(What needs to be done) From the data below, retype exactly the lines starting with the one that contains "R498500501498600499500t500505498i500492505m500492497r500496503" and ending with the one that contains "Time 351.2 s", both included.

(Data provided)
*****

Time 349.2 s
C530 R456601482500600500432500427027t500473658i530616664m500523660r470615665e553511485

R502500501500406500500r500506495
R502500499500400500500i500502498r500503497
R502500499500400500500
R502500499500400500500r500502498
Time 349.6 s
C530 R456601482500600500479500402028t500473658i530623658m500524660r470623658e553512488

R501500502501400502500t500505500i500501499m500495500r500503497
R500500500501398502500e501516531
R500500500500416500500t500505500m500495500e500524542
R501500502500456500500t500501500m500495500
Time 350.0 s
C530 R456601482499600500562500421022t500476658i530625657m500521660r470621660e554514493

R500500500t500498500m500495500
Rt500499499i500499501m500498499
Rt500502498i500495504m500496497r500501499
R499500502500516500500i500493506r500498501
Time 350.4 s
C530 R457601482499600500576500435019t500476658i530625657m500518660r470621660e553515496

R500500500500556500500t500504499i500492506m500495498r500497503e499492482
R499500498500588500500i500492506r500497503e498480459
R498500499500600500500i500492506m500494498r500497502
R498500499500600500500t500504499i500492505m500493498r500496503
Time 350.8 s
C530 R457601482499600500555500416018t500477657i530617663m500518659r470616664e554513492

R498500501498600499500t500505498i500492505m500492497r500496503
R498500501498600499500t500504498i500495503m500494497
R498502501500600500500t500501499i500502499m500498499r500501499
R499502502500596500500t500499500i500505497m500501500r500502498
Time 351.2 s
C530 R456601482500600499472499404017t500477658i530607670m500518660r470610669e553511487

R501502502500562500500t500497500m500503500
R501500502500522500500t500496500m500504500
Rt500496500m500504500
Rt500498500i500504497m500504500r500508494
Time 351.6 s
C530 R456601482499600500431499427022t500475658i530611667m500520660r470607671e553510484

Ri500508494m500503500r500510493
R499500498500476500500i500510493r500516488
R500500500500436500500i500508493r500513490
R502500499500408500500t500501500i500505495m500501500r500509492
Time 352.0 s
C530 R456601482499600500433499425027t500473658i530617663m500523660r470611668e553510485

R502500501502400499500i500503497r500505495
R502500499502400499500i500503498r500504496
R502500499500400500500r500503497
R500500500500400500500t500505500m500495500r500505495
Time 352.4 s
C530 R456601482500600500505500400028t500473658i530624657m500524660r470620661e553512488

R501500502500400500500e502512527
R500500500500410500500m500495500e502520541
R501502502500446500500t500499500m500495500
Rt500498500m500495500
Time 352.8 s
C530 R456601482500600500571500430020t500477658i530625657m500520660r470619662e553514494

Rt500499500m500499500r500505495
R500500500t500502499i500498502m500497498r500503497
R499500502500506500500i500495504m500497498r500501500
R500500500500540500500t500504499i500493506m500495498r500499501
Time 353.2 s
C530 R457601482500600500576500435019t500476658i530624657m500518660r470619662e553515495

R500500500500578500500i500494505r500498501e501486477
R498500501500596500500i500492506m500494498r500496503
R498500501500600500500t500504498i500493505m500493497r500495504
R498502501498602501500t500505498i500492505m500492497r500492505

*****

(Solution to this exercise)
R498500501498600499500t500505498i500492505m500492497r500496503
R498500501498600499500t500504498i500495503m500494497
R498502501500600500500t500501499i500502499m500498499r500501499
R499502502500596500500t500499500i500505497m500501500r500502498
Time 351.2 s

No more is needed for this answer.